A lot. I think when you’re writing anything, research is important. Anytime you’re talking about experiences not your own, and I’m speaking about myself in this, research is absolutely vital. Research and humility. But I do think there’s a gentleness that’s required and a recognition of boundaries, perspectives, and biases. I’m not a 16-year-old girl – I’ve never struggled with those experiences or my sexuality in that particular way. So, I’m writing from a place of immense ignorance in that. But we have a writer’s room. I’m not the only writer – there are four of us. Half of us are female and there are members of the room and of the studio as a whole that identify within the LGBT community. We leaned on their perspectives and insight.  We read a number of things online and just thought really carefully. 

We chose not to tell a coming out story, and we did that for a lot of reasons. One of the most consistent pieces of feedback I got about this was people really wanted to see gay characters, queer characters, whose queerness was the least interesting thing about them. There’s a story we could have told about that, absolutely, and that could be a really fruitful story but that’s not the story we were going to tell. We were going to treat queerness as incidental, as matter-of-fact. Not casually and not disregarding the intricacies, but we let that not be the most important thing going on. When they kiss, it’s just going to be a romantic kiss. And we set it up to be as lovely and as crazy and awesome as it could be and just not care about the fact that it’s two girls. That resonated with fans and members of the community in a way that we’re all just really grateful for. We wanted to tell a story, we wanted to find the boundaries of where games are intersecting with these communities and really push them. And anytime you do that, there’s a risk of insensitivity, there’s a risk of a mistake, there are all sorts of risks.
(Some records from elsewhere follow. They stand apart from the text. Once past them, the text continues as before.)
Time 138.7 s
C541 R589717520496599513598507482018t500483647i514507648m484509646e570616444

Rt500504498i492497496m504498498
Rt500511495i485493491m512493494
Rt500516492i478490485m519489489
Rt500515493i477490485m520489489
And I think that’s okay – we should take these risks.

In terms of feedback you received on that topic, do you look back and think that there’s anything you would have done differently?

No, I don’t think so. There are questions I still have. Choosing to end the story with Rachel’s fate was a very deliberate thing that we did. [Some fans] reacted with pain about it. And we thought that would happen. The game itself really is a pleasant fiction, because we know Chloe’s fate. We know Rachel’s fate. What we wanted to explore with this love story, in this little window of time, was the brilliant joy that Chloe had in Rachel but at the end, we remind you that it was temporary and that it wasn’t going to last. We made a spectacle of her grief in episode one, by the end in that final scene, maybe you’re feeling it in a way you wouldn’t have just from her telling you that she was grieving. We wanted to see what the medium could do with that. And I’m proud of what we accomplished, and at the same time, I don’t love that it hurt people because it was such an intense experience. We just want to think about the kinds of connections we’re building with the interactive stories and how to be mindful. I don’t think we did anything wrong, I just want to continue to be thoughtful about what we’re doing because as an industry, we don’t really understand what we’re making still. We’re still figuring it out.